他说完就走,和刚好出来的物业保安擦肩而过。
男人吊儿郎当地冲他扯了扯嘴角,大摇大摆地离开。
保安是受过孟远川特别嘱咐的,刚刚也是看到陈嘉漫下车被人拦住就马上跑出来,瞄见这人似不怀好意,一边跑还一边问:“孟太太,你没事吧?”
他捏了捏手中的警棍,大有她一说有事就要冲上去逮人的架势。
陈嘉漫脸色微白,她缓了缓急剧跳动的心脏,慢慢地说:“我没事。”
她抬步,缓缓跟着那人往外走去。
她不知道她一走保安就给孟远川打电话:“孟队长,刚刚有个男的很可疑,看到孟太太下车就拦住了她,好像特意在等她一样。不过孟太太应该是认识他的,这会跟着他走了。”

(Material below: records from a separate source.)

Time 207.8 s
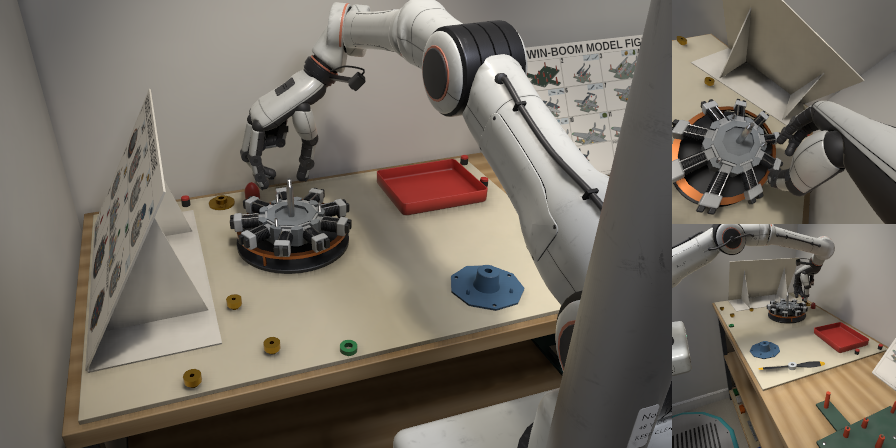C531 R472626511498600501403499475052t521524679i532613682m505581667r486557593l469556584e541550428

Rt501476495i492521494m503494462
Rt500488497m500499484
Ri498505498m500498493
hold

孟远川接电话电话时刚刚好去外面办事去了,他住的那一片属于高档住宅区,外面的人和车基本上很难进来,孟远川也是担心这种风雨欲来的时候陈嘉漫会被什么人缠上,所以留她一人在家的时候他做了很多准备。
可是现在看来,千准备万准备还是百密一疏了。
陈嘉漫交友不广,这种时候找上门的,尤其还是男人,能是什么好人不成?
他一边转身往回走一边吩咐保安:“能麻烦你帮忙跟上去看看吗?然后定时发位置给我。”
保安其实到得挺及时的,他步伐快,赶到时陈嘉漫正站在一辆黑色的车前。
那个男人也在,倚在驾驶座的车门上,漫不经心地和陈嘉漫说话。
保安也怕双方是认识的然后是正常的谈话,就也没走过去,只是装作巡查的样子左右瞄瞄。
结果看着看着他就惊呆了,他看到了什么?妈呀,陈嘉漫竟突然爆发了,把那男的顶到车上,然后……然后她那是亮了刀吧?只见她拿刀顶着那人的肚子说了句什么,男的像是吓傻了,僵在那儿,半晌不敢动弹。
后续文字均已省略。